Expositions
François Harray présente : Pixels-Povera
dans la salle de conférence du Botanique durant le 23e festival gay et lesbien de Belgique du 15 au 24 janvier.
François Harray est un artiste de notre communauté que l'on ne présente plus, mais que l'on n'attendait pas dans la partie arts graphiques du Festival. Le créateur des éditions «Thé Glacé» qui lança une collection de livres à thématique gaye en Belgique, nous avait déjà fait connaître ses talents d'écrivains, notamment à travers son roman, «Le Corsaire», le voici qui nous projette son environnement au travers de cent mille pixels.
Pixels-Povera propose une série de Tableaux photographiques composés, comme leur nom générique le suggère, de mosaïques de photographies numériques réalisées à l'aide d'un simple appareil portable. Elles sont ensuite sommairement trafiquées par ordinateur.

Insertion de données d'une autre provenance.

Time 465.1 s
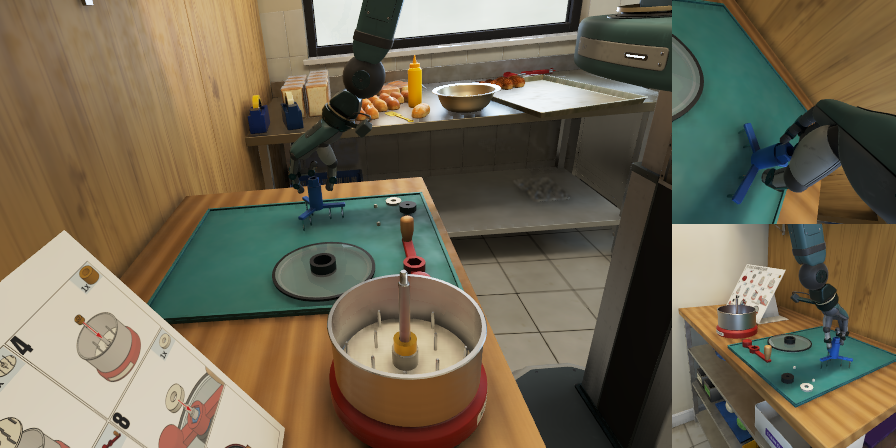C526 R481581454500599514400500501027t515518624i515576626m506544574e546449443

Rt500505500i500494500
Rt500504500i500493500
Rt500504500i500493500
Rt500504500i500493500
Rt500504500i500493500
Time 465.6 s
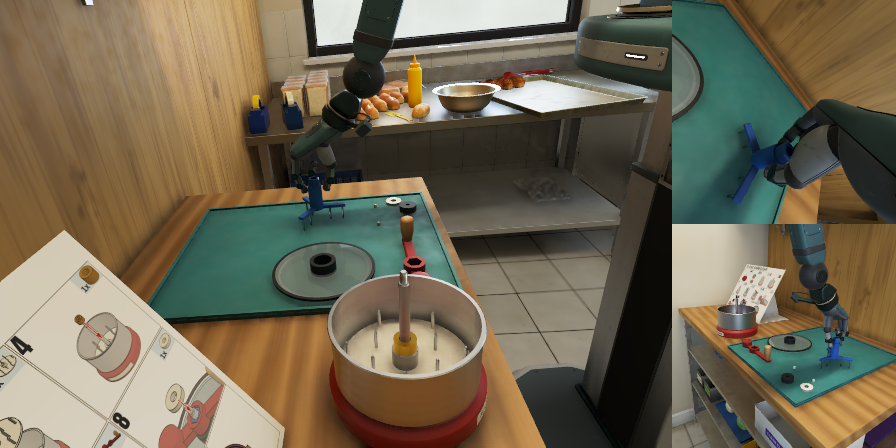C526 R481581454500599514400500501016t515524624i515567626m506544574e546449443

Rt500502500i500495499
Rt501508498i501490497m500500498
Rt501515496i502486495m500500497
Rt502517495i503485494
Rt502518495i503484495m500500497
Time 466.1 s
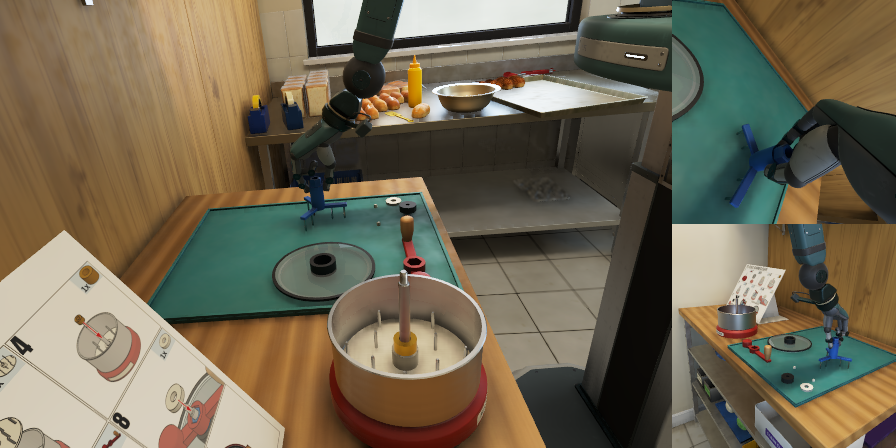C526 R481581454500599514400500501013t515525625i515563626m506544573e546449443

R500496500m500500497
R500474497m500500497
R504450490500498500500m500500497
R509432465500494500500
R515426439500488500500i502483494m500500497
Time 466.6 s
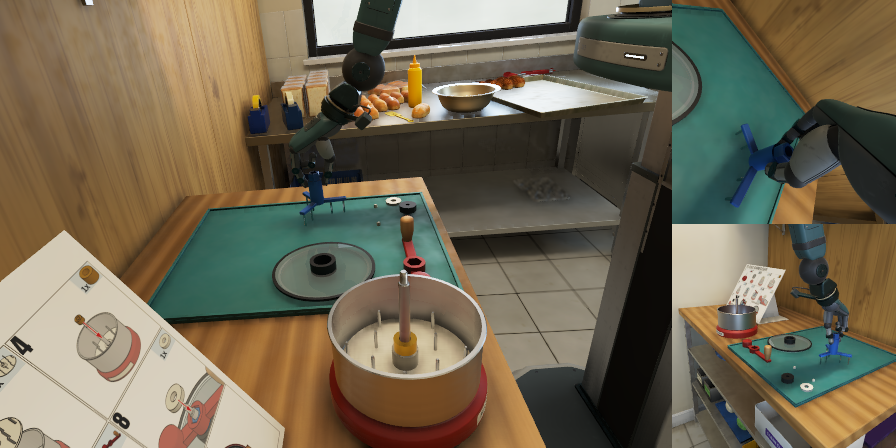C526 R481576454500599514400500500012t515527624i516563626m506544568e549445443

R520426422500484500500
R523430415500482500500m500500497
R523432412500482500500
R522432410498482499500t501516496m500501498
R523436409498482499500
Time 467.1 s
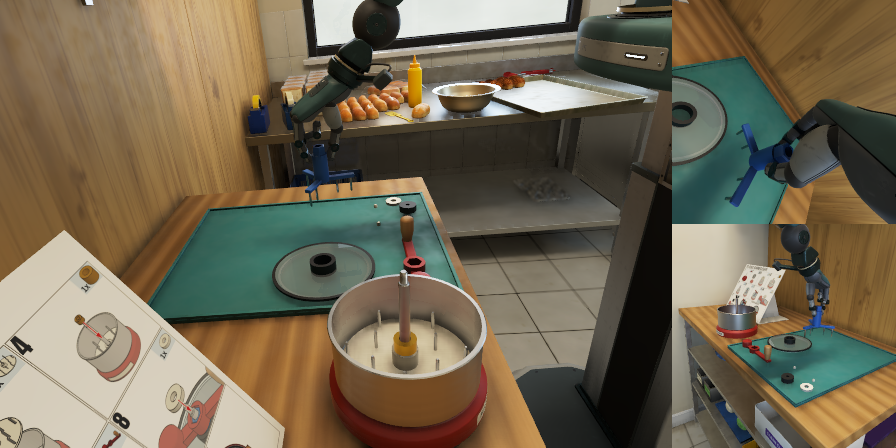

Chacune de ces scènes «d'un réalisme magique» est doublement articulée:
Formellement: Par un assemblage de photos, ou parties de celles-ci, qui, de par le choix des couleurs, de la luminosité, du contraste voire de leurs saturations, compose –tels les pixels qui constituent une seule et même image numérique- un ensemble voulu cohérent. Thématiquement: Le contenu iconographique est, pour chacun des tableaux, focalisé sur divers thèmes précis (telle ou telle ville, la nuit, le jour, les reflets, les néons, la pluie, une abstraction géométrique architecturale, le chaud et le froid… mais aussi des portraits, voire des clichés capturés sur l'écran TV...)
Malgré les «bidouillages» informatiques mis au service performateur de l'image, le moment de la prise de vue, de la captation d'un environnement ciblé, reste primordial. Le choix du cadre, le premier coup d'oeil, demeure la base primale de ces photographies issues de l'ère virtuelle.